我正在尝试从头开始实施逻辑回归。在这里我很困惑,最初我们得到了一个单一的权重随机值。然而,随着过程的进行。我发现训练的最终结果给出了多个权重(匹配训练集中数据点的数量)。我在这里完全不知道,因为预测工作正常,但我认为为单个特征设置多个权重没有任何意义。我也在下面的代码中提到了我的问题。
np.random.seed(100)
class LogisticRegression:
def sigmoid(self, z): return 1 / (1 + np.e**(-z))
def cost_function(self, X, y, weights):
z = X*weights
predict_1 = y * np.log(self.sigmoid(z))
predict_0 = (1 - y) * np.log(1 - self.sigmoid(z))
#print(-sum(predict_1 + predict_0) / len(X))
return -sum(predict_1 + predict_0) / len(X)

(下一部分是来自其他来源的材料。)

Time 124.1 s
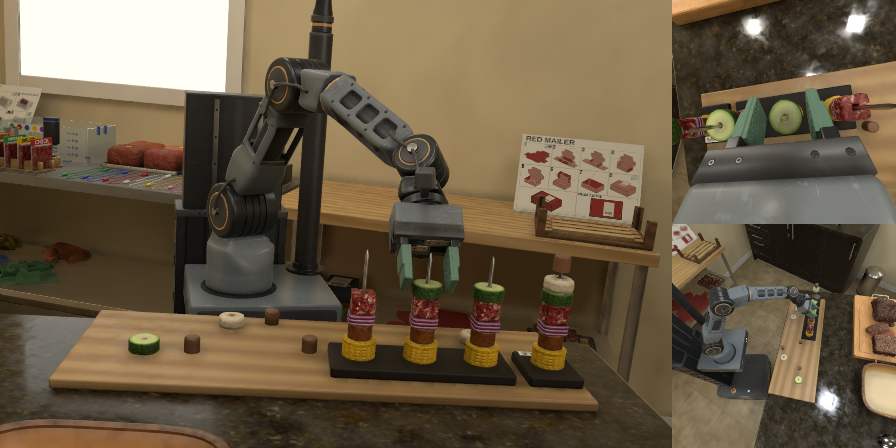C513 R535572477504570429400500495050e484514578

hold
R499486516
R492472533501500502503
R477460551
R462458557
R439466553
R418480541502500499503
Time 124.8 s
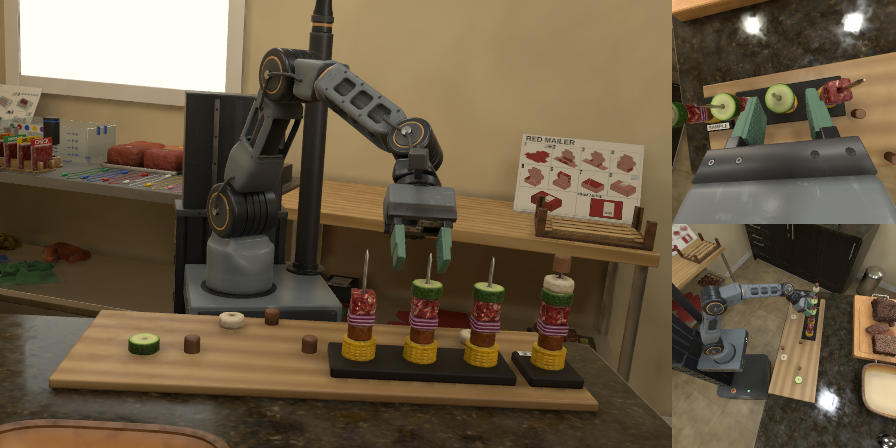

def fit(self, X, y, epochs=250, lr=0.05):
loss = []
weights = np.rand() # Initially weights here is a single number...
N = len(X)
for _ in range(epochs):
# Gradient Descent
y_hat = self.sigmoid(X*weights)
weights -= lr * X*(y_hat - y) / N # ...But then the number of weights
# become equal to the number of
# data points at this line...
# Saving Progress
loss.append(self.cost_function(X, y, weights))
self.weights = weights
self.loss = loss
print('weights:', weights) # ...Which causes us to get different
# weight for each data points.
# How can I plot the final logistic curve then
# if I got multiple final weights?
#print(loss)
def predict(self, X):
# Predicting with sigmoid function
z = X*self.weights
# Returning binary result
return [1 if i > 0.5 else 0 for i in self.sigmoid(z)]
#print(self.sigmoid(z))
clf = LogisticRegression()
clf.fit(X,y)
clf.predict(X)
权重增量应包括数据点的总和。查看 this 页面以了解有关反向传播推导的更多详细信息。
所以权重应该更新为:
weights -= lr * sum(X*(y_hat - y)) / N
而不是:
weights -= lr * X*(y_hat - y) / N
有了这个,你只得到一个预期的重量。